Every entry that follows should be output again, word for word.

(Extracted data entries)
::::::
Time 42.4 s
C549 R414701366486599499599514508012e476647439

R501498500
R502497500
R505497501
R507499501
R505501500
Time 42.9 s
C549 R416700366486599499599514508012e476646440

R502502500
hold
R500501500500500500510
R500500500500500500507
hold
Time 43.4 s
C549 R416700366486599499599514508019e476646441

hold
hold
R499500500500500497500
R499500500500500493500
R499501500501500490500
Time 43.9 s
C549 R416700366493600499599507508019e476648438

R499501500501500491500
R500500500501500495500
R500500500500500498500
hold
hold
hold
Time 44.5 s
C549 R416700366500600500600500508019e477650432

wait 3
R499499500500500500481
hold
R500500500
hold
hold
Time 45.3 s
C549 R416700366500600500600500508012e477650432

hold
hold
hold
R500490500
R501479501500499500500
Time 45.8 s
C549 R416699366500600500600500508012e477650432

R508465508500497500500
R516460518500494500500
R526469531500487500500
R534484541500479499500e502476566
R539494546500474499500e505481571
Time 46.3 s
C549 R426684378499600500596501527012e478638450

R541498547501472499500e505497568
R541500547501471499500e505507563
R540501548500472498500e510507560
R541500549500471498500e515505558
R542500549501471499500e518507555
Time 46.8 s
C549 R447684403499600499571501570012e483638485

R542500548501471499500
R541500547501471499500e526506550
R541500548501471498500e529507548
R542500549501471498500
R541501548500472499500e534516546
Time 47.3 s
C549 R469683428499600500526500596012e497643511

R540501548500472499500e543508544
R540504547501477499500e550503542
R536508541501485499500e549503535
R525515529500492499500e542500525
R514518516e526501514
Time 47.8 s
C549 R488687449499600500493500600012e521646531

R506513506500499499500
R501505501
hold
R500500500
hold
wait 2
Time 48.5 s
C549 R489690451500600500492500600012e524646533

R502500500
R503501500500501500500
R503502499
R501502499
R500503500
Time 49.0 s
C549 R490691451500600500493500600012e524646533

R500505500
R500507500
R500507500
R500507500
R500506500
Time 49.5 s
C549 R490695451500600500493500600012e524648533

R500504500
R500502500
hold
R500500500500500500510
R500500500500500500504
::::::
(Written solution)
Time 42.4 s
C549 R414701366486599499599514508012e476647439

R501498500
R502497500
R505497501
R507499501
R505501500
Time 42.9 s
C549 R416700366486599499599514508012e476646440

R502502500
hold
R500501500500500500510
R500500500500500500507
hold
Time 43.4 s
C549 R416700366486599499599514508019e476646441

hold
hold
R499500500500500497500
R499500500500500493500
R499501500501500490500
Time 43.9 s
C549 R416700366493600499599507508019e476648438

R499501500501500491500
R500500500501500495500
R500500500500500498500
hold
hold
hold
Time 44.5 s
C549 R416700366500600500600500508019e477650432

wait 3
R499499500500500500481
hold
R500500500
hold
hold
Time 45.3 s
C549 R416700366500600500600500508012e477650432

hold
hold
hold
R500490500
R501479501500499500500
Time 45.8 s
C549 R416699366500600500600500508012e477650432

R508465508500497500500
R516460518500494500500
R526469531500487500500
R534484541500479499500e502476566
R539494546500474499500e505481571
Time 46.3 s
C549 R426684378499600500596501527012e478638450

R541498547501472499500e505497568
R541500547501471499500e505507563
R540501548500472498500e510507560
R541500549500471498500e515505558
R542500549501471499500e518507555
Time 46.8 s
C549 R447684403499600499571501570012e483638485

R542500548501471499500
R541500547501471499500e526506550
R541500548501471498500e529507548
R542500549501471498500
R541501548500472499500e534516546
Time 47.3 s
C549 R469683428499600500526500596012e497643511

R540501548500472499500e543508544
R540504547501477499500e550503542
R536508541501485499500e549503535
R525515529500492499500e542500525
R514518516e526501514
Time 47.8 s
C549 R488687449499600500493500600012e521646531

R506513506500499499500
R501505501
hold
R500500500
hold
wait 2
Time 48.5 s
C549 R489690451500600500492500600012e524646533

R502500500
R503501500500501500500
R503502499
R501502499
R500503500
Time 49.0 s
C549 R490691451500600500493500600012e524646533

R500505500
R500507500
R500507500
R500507500
R500506500
Time 49.5 s
C549 R490695451500600500493500600012e524648533

R500504500
R500502500
hold
R500500500500500500510
R500500500500500500504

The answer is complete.